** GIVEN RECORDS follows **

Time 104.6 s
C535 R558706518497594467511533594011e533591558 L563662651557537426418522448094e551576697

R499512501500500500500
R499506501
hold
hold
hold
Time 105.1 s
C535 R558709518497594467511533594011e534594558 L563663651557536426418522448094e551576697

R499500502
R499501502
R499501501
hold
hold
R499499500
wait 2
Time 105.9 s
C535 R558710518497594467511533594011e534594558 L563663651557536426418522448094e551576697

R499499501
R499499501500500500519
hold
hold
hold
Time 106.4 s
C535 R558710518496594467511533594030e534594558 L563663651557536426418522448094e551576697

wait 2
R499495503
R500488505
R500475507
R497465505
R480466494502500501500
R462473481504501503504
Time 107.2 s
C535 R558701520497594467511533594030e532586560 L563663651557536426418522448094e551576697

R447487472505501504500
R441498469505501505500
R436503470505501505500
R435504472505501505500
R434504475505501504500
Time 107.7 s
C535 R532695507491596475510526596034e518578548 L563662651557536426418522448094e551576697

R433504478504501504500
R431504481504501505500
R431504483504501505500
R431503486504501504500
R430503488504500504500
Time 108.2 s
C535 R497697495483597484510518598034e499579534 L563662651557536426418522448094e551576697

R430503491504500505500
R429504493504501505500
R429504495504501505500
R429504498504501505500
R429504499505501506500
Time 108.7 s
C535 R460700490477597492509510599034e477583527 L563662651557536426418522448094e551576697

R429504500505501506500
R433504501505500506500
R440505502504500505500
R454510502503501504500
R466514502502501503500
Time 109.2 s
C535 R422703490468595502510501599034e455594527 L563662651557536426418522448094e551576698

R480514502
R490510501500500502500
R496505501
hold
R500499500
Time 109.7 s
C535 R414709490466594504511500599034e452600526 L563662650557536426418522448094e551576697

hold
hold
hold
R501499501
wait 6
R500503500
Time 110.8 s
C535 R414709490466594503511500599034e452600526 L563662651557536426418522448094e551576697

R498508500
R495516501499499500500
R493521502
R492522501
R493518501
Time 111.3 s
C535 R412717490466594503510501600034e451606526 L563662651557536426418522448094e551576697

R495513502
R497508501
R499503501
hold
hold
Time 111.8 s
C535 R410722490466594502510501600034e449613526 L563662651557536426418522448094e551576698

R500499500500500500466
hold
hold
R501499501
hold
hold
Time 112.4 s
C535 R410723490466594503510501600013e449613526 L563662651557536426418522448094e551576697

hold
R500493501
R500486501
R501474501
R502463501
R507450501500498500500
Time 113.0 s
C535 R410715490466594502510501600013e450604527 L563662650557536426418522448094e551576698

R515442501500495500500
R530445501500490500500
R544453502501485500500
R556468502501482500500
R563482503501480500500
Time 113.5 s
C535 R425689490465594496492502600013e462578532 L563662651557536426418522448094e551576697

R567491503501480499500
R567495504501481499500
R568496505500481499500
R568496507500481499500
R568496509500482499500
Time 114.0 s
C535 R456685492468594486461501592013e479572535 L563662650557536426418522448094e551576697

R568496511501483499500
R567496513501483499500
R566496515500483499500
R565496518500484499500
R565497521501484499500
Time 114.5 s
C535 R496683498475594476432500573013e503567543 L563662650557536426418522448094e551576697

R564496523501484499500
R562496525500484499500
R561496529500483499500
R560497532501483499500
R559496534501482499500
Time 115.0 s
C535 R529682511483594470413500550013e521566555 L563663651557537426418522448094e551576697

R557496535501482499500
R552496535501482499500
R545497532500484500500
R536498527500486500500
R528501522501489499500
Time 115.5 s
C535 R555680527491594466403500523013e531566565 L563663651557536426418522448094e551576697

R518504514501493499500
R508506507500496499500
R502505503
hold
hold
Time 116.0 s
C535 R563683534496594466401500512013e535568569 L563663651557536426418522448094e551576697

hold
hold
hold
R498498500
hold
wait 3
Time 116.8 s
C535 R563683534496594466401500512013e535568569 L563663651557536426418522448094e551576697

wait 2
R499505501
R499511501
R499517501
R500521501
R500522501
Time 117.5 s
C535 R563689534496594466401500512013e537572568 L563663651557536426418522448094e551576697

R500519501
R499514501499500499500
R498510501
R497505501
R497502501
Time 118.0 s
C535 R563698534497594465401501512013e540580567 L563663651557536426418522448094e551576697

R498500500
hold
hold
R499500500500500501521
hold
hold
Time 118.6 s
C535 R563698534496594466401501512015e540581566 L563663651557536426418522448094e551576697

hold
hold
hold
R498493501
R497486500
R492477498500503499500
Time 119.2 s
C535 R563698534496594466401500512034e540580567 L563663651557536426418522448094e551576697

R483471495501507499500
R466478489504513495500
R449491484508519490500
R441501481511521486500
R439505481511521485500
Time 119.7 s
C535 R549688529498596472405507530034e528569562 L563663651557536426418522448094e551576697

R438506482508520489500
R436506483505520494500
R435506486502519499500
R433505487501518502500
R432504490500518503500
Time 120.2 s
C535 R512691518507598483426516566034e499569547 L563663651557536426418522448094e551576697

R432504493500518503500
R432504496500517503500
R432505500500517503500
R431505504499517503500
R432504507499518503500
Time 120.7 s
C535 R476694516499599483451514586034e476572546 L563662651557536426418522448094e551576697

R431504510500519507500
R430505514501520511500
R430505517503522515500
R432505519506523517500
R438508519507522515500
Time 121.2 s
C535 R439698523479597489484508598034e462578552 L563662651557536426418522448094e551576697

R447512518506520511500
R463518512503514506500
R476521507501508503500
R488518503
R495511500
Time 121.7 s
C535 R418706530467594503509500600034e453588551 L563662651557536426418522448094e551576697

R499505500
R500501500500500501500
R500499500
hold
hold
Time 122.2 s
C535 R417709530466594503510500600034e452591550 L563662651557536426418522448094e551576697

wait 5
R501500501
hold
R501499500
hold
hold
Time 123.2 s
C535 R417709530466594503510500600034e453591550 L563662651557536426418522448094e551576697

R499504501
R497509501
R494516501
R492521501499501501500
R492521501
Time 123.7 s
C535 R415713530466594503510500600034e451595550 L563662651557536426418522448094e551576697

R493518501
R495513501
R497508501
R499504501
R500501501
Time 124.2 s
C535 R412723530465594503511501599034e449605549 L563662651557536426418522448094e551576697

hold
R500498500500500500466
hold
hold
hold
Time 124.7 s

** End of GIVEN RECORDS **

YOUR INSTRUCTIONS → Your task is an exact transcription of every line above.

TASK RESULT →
Time 104.6 s
C535 R558706518497594467511533594011e533591558 L563662651557537426418522448094e551576697

R499512501500500500500
R499506501
hold
hold
hold
Time 105.1 s
C535 R558709518497594467511533594011e534594558 L563663651557536426418522448094e551576697

R499500502
R499501502
R499501501
hold
hold
R499499500
wait 2
Time 105.9 s
C535 R558710518497594467511533594011e534594558 L563663651557536426418522448094e551576697

R499499501
R499499501500500500519
hold
hold
hold
Time 106.4 s
C535 R558710518496594467511533594030e534594558 L563663651557536426418522448094e551576697

wait 2
R499495503
R500488505
R500475507
R497465505
R480466494502500501500
R462473481504501503504
Time 107.2 s
C535 R558701520497594467511533594030e532586560 L563663651557536426418522448094e551576697

R447487472505501504500
R441498469505501505500
R436503470505501505500
R435504472505501505500
R434504475505501504500
Time 107.7 s
C535 R532695507491596475510526596034e518578548 L563662651557536426418522448094e551576697

R433504478504501504500
R431504481504501505500
R431504483504501505500
R431503486504501504500
R430503488504500504500
Time 108.2 s
C535 R497697495483597484510518598034e499579534 L563662651557536426418522448094e551576697

R430503491504500505500
R429504493504501505500
R429504495504501505500
R429504498504501505500
R429504499505501506500
Time 108.7 s
C535 R460700490477597492509510599034e477583527 L563662651557536426418522448094e551576697

R429504500505501506500
R433504501505500506500
R440505502504500505500
R454510502503501504500
R466514502502501503500
Time 109.2 s
C535 R422703490468595502510501599034e455594527 L563662651557536426418522448094e551576698

R480514502
R490510501500500502500
R496505501
hold
R500499500
Time 109.7 s
C535 R414709490466594504511500599034e452600526 L563662650557536426418522448094e551576697

hold
hold
hold
R501499501
wait 6
R500503500
Time 110.8 s
C535 R414709490466594503511500599034e452600526 L563662651557536426418522448094e551576697

R498508500
R495516501499499500500
R493521502
R492522501
R493518501
Time 111.3 s
C535 R412717490466594503510501600034e451606526 L563662651557536426418522448094e551576697

R495513502
R497508501
R499503501
hold
hold
Time 111.8 s
C535 R410722490466594502510501600034e449613526 L563662651557536426418522448094e551576698

R500499500500500500466
hold
hold
R501499501
hold
hold
Time 112.4 s
C535 R410723490466594503510501600013e449613526 L563662651557536426418522448094e551576697

hold
R500493501
R500486501
R501474501
R502463501
R507450501500498500500
Time 113.0 s
C535 R410715490466594502510501600013e450604527 L563662650557536426418522448094e551576698

R515442501500495500500
R530445501500490500500
R544453502501485500500
R556468502501482500500
R563482503501480500500
Time 113.5 s
C535 R425689490465594496492502600013e462578532 L563662651557536426418522448094e551576697

R567491503501480499500
R567495504501481499500
R568496505500481499500
R568496507500481499500
R568496509500482499500
Time 114.0 s
C535 R456685492468594486461501592013e479572535 L563662650557536426418522448094e551576697

R568496511501483499500
R567496513501483499500
R566496515500483499500
R565496518500484499500
R565497521501484499500
Time 114.5 s
C535 R496683498475594476432500573013e503567543 L563662650557536426418522448094e551576697

R564496523501484499500
R562496525500484499500
R561496529500483499500
R560497532501483499500
R559496534501482499500
Time 115.0 s
C535 R529682511483594470413500550013e521566555 L563663651557537426418522448094e551576697

R557496535501482499500
R552496535501482499500
R545497532500484500500
R536498527500486500500
R528501522501489499500
Time 115.5 s
C535 R555680527491594466403500523013e531566565 L563663651557536426418522448094e551576697

R518504514501493499500
R508506507500496499500
R502505503
hold
hold
Time 116.0 s
C535 R563683534496594466401500512013e535568569 L563663651557536426418522448094e551576697

hold
hold
hold
R498498500
hold
wait 3
Time 116.8 s
C535 R563683534496594466401500512013e535568569 L563663651557536426418522448094e551576697

wait 2
R499505501
R499511501
R499517501
R500521501
R500522501
Time 117.5 s
C535 R563689534496594466401500512013e537572568 L563663651557536426418522448094e551576697

R500519501
R499514501499500499500
R498510501
R497505501
R497502501
Time 118.0 s
C535 R563698534497594465401501512013e540580567 L563663651557536426418522448094e551576697

R498500500
hold
hold
R499500500500500501521
hold
hold
Time 118.6 s
C535 R563698534496594466401501512015e540581566 L563663651557536426418522448094e551576697

hold
hold
hold
R498493501
R497486500
R492477498500503499500
Time 119.2 s
C535 R563698534496594466401500512034e540580567 L563663651557536426418522448094e551576697

R483471495501507499500
R466478489504513495500
R449491484508519490500
R441501481511521486500
R439505481511521485500
Time 119.7 s
C535 R549688529498596472405507530034e528569562 L563663651557536426418522448094e551576697

R438506482508520489500
R436506483505520494500
R435506486502519499500
R433505487501518502500
R432504490500518503500
Time 120.2 s
C535 R512691518507598483426516566034e499569547 L563663651557536426418522448094e551576697

R432504493500518503500
R432504496500517503500
R432505500500517503500
R431505504499517503500
R432504507499518503500
Time 120.7 s
C535 R476694516499599483451514586034e476572546 L563662651557536426418522448094e551576697

R431504510500519507500
R430505514501520511500
R430505517503522515500
R432505519506523517500
R438508519507522515500
Time 121.2 s
C535 R439698523479597489484508598034e462578552 L563662651557536426418522448094e551576697

R447512518506520511500
R463518512503514506500
R476521507501508503500
R488518503
R495511500
Time 121.7 s
C535 R418706530467594503509500600034e453588551 L563662651557536426418522448094e551576697

R499505500
R500501500500500501500
R500499500
hold
hold
Time 122.2 s
C535 R417709530466594503510500600034e452591550 L563662651557536426418522448094e551576697

wait 5
R501500501
hold
R501499500
hold
hold
Time 123.2 s
C535 R417709530466594503510500600034e453591550 L563662651557536426418522448094e551576697

R499504501
R497509501
R494516501
R492521501499501501500
R492521501
Time 123.7 s
C535 R415713530466594503510500600034e451595550 L563662651557536426418522448094e551576697

R493518501
R495513501
R497508501
R499504501
R500501501
Time 124.2 s
C535 R412723530465594503511501599034e449605549 L563662651557536426418522448094e551576697

hold
R500498500500500500466
hold
hold
hold
Time 124.7 s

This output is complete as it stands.